Cara Amarezza, ma preferisco lettrice, ho due nipoti adolescenti, che adoro, che non hanno mai aperto un giornale cartaceo. O meglio il Quotidiano, quello quando sono in Calabria sì, «che ci scrive zia Mita». Per il resto nulla. Eppure sono informati, sanno quello che devono sapere o ritengono di voler, dover, sapere. Su alcune cose con più dettagli di me, che di giornali e notizie ci vivo. E forse è qui che casca il titolo (e l’ego): non è che loro non leggano le notizie, è che non leggono noi.

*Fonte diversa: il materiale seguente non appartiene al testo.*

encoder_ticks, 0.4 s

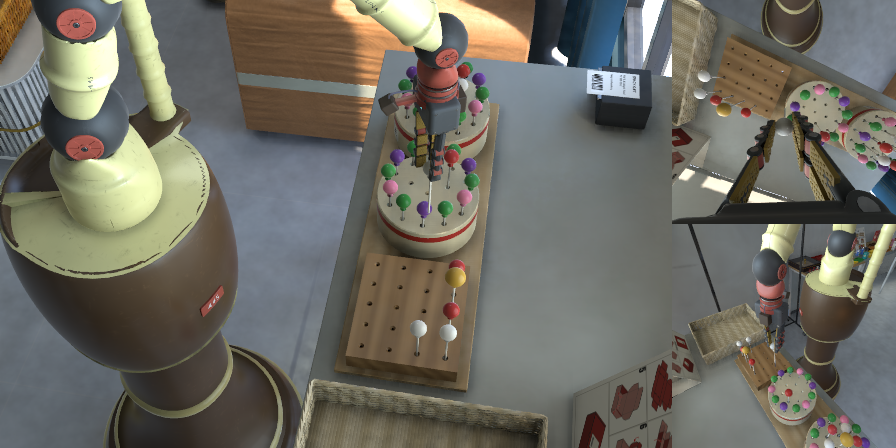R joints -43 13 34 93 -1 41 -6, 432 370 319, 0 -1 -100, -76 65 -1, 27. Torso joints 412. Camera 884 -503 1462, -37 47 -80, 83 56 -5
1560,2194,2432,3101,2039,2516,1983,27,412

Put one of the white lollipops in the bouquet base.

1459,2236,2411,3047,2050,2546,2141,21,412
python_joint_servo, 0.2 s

Perché noi, con la nostra aria da sacerdoti dell’informazione, scriviamo ancora per chi crede che il giornale odori di caffè e carta. Come me, del resto. Loro scorrono con un pollice, e se dopo tre secondi non hai catturato la loro attenzione, ciao.Non è superficialità: è selettività. In mezzo a un mondo che urla, loro sanno zittire. Il punto, forse, è che i giovani non leggono noi. Non leggono le nostre gerarchie di notizie, le nostre ossessioni per i titoli indignati, la nostra arroganza nel credere che “sapere” significhi usare il lessico giusto. Noi scriviamo ancora pensando a un pubblico che ha il tempo, e la voglia, di capire come un atto parlamentare diventa legge.

Loro vogliono sapere perché quella legge cambierà la loro vita, o se nel frattempo c’è un modo più equo di raccontarla. Il giornalismo, per decenni, ha parlato dall’alto verso il basso: «ti spiego il mondo». Ora il mondo si spiega da solo, e noi sembriamo smarriti. Forse dovremmo smettere di pretendere che recuperino “il gusto delle notizie” e cominciare noi a recuperare il gusto di raccontarle con onestà, vulnerabilità e presenza – quella cosa che si chiama voce umana, e che nessuna piattaforma potrà sostituire.Noi con i giornali cartacei ci siamo cresciuti, a casa mia ne entravano due, tutti i giorni, li comprava mio padre e lo ha fatto fino a due anni fa, quando è morto. Ora confesso, io non li compro. Ho degli abbonamenti digitali. Ma la carta? Sempre meno.